With these events unfolding at a dizzying pace, I found myself riveted to the internet, listening to French government officials, news commentators, the intellectual elite and the public at large weigh in on a spectrum of issues. They all confirmed how the seeming paradoxes in French law lie at the very core of what it means to be French.

In contrast to American reporting which centred on free speech and religion, public discussion in France inevitably set upon the uniquely French concept of laïcité, a comprehensive secular view that drives all aspects of republican life though, as some rightly argue, demands rethinking in the face of religious pluralism.

With the prime suspects being French-born citizens, talk also turned to the widespread disaffection among Muslim youth, some of whom refused to participate in the national moment of silence mourning the victims.

The national minister of education, a French-Moroccan herself, took the reins on immediate government action. Announcing for the coming school year a new programme of moral and civic instruction, she too repeatedly invoked both laïcité and the role of schooling as the front line in creating French citizens and inculcating fundamental republican values.

Complexity

Pressed to explain the French mindset to family, friends and the press, I realised that having familiarity with French history and culture, and direct access to the French media, had given me insights into subtleties and complexities that were beyond the reach of most Americans.

A working knowledge of French was essential to tapping into those media sources. To not tap into them, however, led to reflexively critical conclusions about French society.

Hearing American journalists and political pundits deconstruct the underlying issues was one thing. Hearing the French explain and defend their deepest convictions was quite another, even if one sharply disagreed with the underlying principles or policy outcomes. At the very least it gave grounding for a more informed response to the problems now confronting France’s criminal, educational and social welfare institutions in the wake of these recent events.

As debate on free speech and the press slowly recedes for now, and France’s (and Europe’s) ‘Muslim question’ takes centre stage, these observations give rise to a less obvious though consequential point on language and cultural competence.

Defining moments, like the attacks in Paris, should remind us that language is key to gaining an insider’s view and a sense of the ‘big picture’, which by the way also allows us to critically examine ourselves. Print and broadcast media, as well as the global blogosphere, still speak in many voices and worldviews and they are powerful shapers of ideas and opinions.

Though multilingualism is clearly important in the global economy, we should not underestimate the force of language and intercultural awareness in promoting global understanding and security.

Today it’s French. Tomorrow it could be Spanish, Chinese, Farsi or any other language depending on the vagaries of world events. With terrorism unwittingly binding the free world together, linguistic skills and the cultural doors they open are essential to both digging deep into differences, especially among our enemies, while finding common ground for mutual respect and joint action among present and potential allies.
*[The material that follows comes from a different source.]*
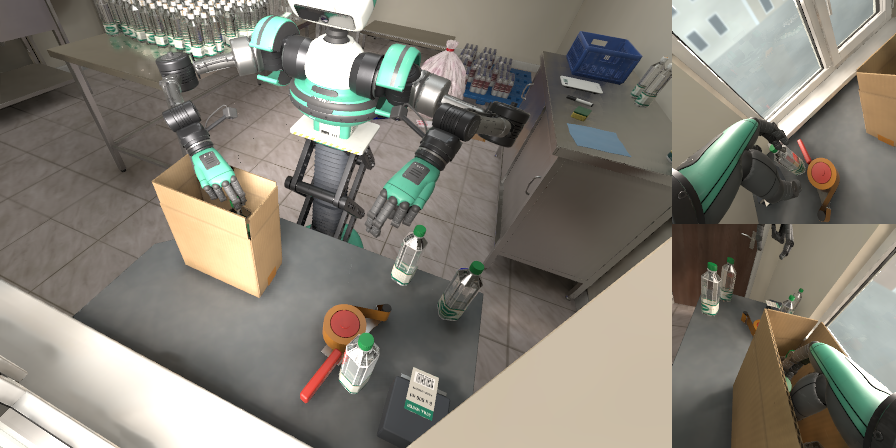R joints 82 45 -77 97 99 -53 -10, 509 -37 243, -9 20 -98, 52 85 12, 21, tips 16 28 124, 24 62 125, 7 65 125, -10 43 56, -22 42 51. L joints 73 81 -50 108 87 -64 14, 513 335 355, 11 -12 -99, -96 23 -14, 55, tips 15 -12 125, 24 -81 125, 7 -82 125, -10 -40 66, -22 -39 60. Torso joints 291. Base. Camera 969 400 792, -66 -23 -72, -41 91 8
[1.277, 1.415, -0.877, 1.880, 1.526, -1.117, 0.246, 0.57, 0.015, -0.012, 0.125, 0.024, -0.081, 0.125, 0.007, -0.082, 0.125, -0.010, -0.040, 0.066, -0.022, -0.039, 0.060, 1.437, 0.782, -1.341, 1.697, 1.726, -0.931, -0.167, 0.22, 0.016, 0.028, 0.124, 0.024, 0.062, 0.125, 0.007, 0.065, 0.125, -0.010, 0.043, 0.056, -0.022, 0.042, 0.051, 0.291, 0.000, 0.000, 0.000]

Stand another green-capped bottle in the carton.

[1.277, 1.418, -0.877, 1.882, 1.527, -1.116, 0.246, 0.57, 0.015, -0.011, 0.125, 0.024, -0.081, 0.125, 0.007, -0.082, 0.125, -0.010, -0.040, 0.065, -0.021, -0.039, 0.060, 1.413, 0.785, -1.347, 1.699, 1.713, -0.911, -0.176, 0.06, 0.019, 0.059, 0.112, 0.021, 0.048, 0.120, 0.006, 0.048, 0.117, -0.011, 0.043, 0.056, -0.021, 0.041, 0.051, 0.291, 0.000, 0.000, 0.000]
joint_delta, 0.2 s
The success of those efforts depends on many variables. Yet one thing is clear. If policy-makers and educators continue to give mere lip service to the foreign language deficit while English rapidly sweeps the globe, they disserve the interests of their own countries.

In the end, those looking to upend our democratic values and open societies will understand us far better than we understand them. And in the next ‘defining moment’ the stakes conceivably could run much higher, and the consequences could spread far wider.

Rosemary Salomone is the Kenneth Wang Professor of Law at St John’s University School of Law in the United States. Her most recent book is True American: Language, identity, and the education of immigrant children. Harvard University Press. She is currently writing a book on global English.